Ce n’est qu’en 2012 que le duo sort un nouvel album, toujours avec Frenchie en maître d’œuvre de productions soignées et remarquables. Raggasonic 3 ramène le groupe sur le devant de la scène. Les titres Mon sound, Ça va clasher rappellent combien le combo avait manqué au reggae français. Identité s’en prend directement au gouvernement en place, au ministère de l’Identité nationale et à ses politiques stigmatisantes. La tournée précédant la sortie de l’opus (débutée en 2010) et celle la suivant sont de véritables triomphes. Leur public ne les a pas oubliés et la nouvelle génération les fête comme des grands frères revenus d’un trop long voyage. Il faut dire qu’entre Raggasonic 2 et Raggasonic 3, l’industrie de la musique a changé et la place du reggae français dans les médias nationaux est devenue plus que réduite.

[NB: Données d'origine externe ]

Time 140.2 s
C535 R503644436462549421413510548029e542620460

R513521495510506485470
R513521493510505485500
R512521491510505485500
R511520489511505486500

On ne sait pas vraiment pourquoi le reggae n’est plus mis en avant en France. Est-ce que c’est un problème à cause de la weed, de nos paroles engagées, ou un problème du manque de grosses structures sérieuses (...) ? C’est difficile à dire. Il y a aussi un problème de lyrics. Dans les années 1990, il y avait des jeunes de 18 ou 20 ans qui arrivaient à parler aux trentenaires et aux gens plus âgés. Aujourd’hui, c’est moins le cas. (...) T’as des gars qui se prétendent artistes reggae dancehall et qui ne connaissent pas Garnett Silk ; ils écoutent Damian Marley, mais pas Bob ; ils écoutent Sean Paul mais pas Super Cat. Ils connaissent le copycat mais pas l’original et c’est vraiment dommage. Ça parle de pute, ça parle de coke, mais il n’y a pas de message, et le reggae dancehall sans message n’a pas lieu d’exister.
Une bonne raison pour espérer, peut-être un jour, un quatrième album du plus célèbre duo du reggae français. En attendant, les plus impatients peuvent se consoler avec les dernières expériences solos des deux compères: Mory et Kritik pour Daddy Mory et Smockaz, Vapor et Come Again pour Big Red.